Getting Steven Spielberg to helm the shark thriller, again, though, might have been a good beginning. When John Hancock, the original director of Jaws 2, departed after a few weeks of shooting (executives reportedly thought the film looked "too gothic"), Universal asked Spielberg to take over.

"He agreed to do it if they gave him five months to develop what he considered a worthwhile story," Scheider says. "They wouldn't give him that time. I was all for it, but they didn't want to wait the extra five months."

The final film, directed by Night Gallery veteran Jeannot Swarzc (interviewed this issue re: Supergirl, see page 37) disappointed Scheider, but it achieved box-office success. Spielberg, according to Scheider, "didn't think very highly of the film at all."
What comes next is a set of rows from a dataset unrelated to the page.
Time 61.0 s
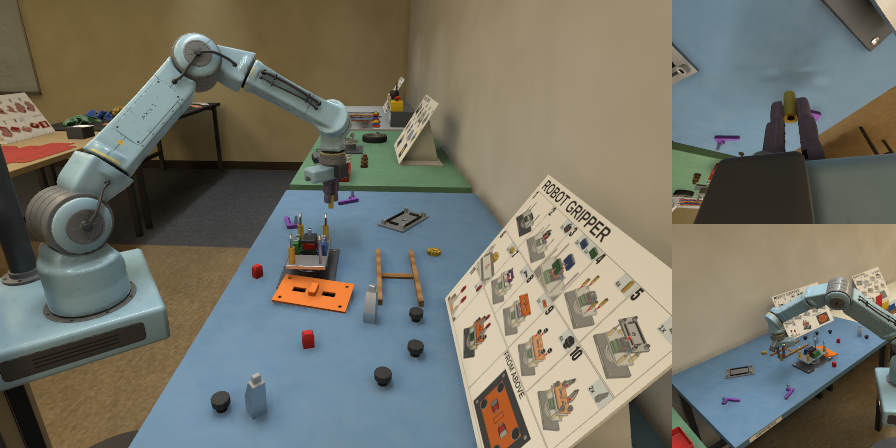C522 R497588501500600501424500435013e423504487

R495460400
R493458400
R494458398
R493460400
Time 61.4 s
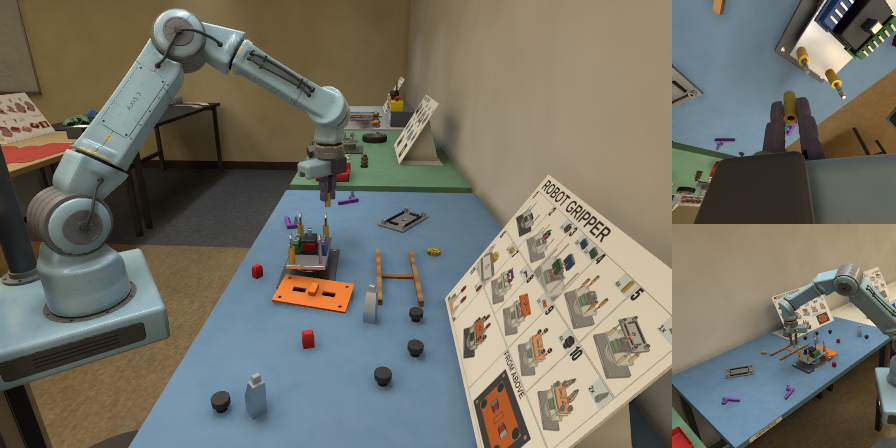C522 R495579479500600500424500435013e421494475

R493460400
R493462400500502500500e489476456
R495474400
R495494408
Still, it was financially rewarding enough to merit yet another sequel, Jaws 3-D (STARLOG #74). "I didn't see it," Scheider discloses. "I had absolutely no curiosity at all."

Although 2010 closes with some open-ended questions, and Clarke is planning another sequel, 20.001: The Final Odyssey, Scheider doubts there will be another cinematic follow-up.

"There are certain stories that lend themselves to sequels," Roy Scheider says. "And this isn't one of them."